Бог и дьявол по-прежнему считаются причинами человеческих недугов вплоть до конца 1600-х годов. Об этом мастерски свидетельствует монументальное произведение Роберта Бертона[9] 1621 года, которое, с одной стороны, в поисках причин и средств исцеления хорошо резюмирует мораль того времени: «Почитай Бога и не поддавайся искушениям праздности, матери всех пороков», а с другой стороны, открывает путь к психологической, а не исключительно гуморальной концепции депрессивного расстройства.
На этот серьезный труд Бертона долгое время ссылались врачи, философы и моралисты, и с тех пор изучение меланхолии стало прерогативой медицинской нозографии, а сама она с XVIII века – объектом психиатрии и неврологии.
В эпоху Просвещения происходит нечто странное: с одной стороны, врачи и те, кого в будущем будут называть социальными работниками, вновь берутся за «заботу о душе», получает распространение «моральное лечение», своего рода прототерапия[10], основанная на психологическом подходе к концепции психического здоровья; с другой стороны, меланхолия фактически включается в сферу интересов зарождающейся психиатрии и, навсегда удаляясь от философов, теологов и моралистов, она становится объектом исключительно медицинской компетенции. Можно вспомнить освобождение безумных «от варварского использования железных цепей» по заказу Филиппа Пинеля в I год республики (1793 г.) в парижском приюте Бисетр, в условиях полного террора.
Как в середине XVIII века Джованни Баттиста Морганьи[11] преподавал концепцию болезней органов, истоки меланхолии лежат уже не в дисбалансе туморов, то есть жидкостей организма, а в поражении нервной материи, причем не во всем теле, а в отдельных его участках. Таким образом, ум и мозг становятся одним и тем же.

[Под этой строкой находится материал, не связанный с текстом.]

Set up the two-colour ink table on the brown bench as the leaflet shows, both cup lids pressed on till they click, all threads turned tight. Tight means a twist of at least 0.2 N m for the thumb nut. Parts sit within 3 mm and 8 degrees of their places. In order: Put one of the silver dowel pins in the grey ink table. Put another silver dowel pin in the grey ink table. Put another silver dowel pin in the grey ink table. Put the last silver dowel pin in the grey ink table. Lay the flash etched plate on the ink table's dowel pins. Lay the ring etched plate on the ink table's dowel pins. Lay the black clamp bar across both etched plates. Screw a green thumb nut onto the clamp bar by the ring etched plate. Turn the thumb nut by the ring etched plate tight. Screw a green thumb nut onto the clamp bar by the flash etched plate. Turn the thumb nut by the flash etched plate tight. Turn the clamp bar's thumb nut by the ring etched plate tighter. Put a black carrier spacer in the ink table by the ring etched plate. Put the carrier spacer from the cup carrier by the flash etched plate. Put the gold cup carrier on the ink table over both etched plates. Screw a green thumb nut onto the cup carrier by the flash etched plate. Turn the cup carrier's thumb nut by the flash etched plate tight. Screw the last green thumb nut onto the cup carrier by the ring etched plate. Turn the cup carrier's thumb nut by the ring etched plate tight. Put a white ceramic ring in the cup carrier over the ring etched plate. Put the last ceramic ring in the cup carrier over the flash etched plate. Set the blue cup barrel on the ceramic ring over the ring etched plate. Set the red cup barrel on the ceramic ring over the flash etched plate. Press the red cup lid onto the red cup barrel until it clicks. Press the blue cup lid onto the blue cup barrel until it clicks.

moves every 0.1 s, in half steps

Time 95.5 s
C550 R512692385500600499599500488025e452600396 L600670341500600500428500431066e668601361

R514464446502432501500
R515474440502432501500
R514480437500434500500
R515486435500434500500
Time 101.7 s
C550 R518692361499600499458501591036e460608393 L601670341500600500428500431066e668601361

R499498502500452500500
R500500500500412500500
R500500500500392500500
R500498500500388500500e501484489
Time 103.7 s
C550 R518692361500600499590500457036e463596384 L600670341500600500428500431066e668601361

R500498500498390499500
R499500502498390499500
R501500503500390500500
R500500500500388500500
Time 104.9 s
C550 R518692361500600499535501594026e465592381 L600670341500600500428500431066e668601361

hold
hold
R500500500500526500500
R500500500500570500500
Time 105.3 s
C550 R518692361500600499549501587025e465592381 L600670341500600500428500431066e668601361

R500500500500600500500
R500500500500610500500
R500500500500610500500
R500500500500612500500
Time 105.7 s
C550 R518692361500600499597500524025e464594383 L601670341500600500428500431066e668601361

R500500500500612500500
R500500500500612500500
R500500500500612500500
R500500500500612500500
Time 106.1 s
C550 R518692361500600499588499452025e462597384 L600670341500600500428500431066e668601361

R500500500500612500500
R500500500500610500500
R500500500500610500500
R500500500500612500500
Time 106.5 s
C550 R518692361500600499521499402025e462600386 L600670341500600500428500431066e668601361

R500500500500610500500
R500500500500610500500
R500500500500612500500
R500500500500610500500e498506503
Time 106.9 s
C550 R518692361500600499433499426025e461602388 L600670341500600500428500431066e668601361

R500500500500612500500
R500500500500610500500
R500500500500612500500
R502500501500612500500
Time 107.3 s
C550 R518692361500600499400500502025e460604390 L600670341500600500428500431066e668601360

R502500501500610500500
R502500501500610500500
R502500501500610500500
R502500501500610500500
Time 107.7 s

Термин «меланхолия» еще используют в своих нозографиях Винченцо Кьяруджи (1793–1794) и Филипп Пинель в начале XIX века, но уже в 1819 году Жан-Этьен-Доминик Эскироль заменяет его на термин «липемания», который происходит от греческого слова, обозначающего печаль, боль и скорбь.
В седьмом варианте нозографии Крепелина (Крепелин, 1904) его заменяют «маниакально-депрессивным психозом», который дифференцируют от состояний конституционального характера, таких как неврастения. Именно с этого момента слово «меланхолия» заменяется словом «депрессия» и понижается в статусе от существительного к прилагательному.
Современное понимание депрессии, по-видимому, зародилось в Англии в XVII и XVIII веках. «Английская болезнь», или сплин, характеризующаяся преимущественно симптомами психического характера и описанная Крепелином и его последователями, полностью вытесняет идеи о соматическом характере средневековой меланхолии. Связь с географическим положением не случайна. Некоторые исследователи (например, Мерфи, 1982) считают, что это явление проявилось именно в том месте и именно в тот историко-социальный момент благодаря совпадению по крайней мере четырех факторов: протестантизма, существенных изменений в способах воспитания детей, сокращения социальных связей из-за роста географической мобильности и распространения картезианских идей, касающихся дуализма разума и тела.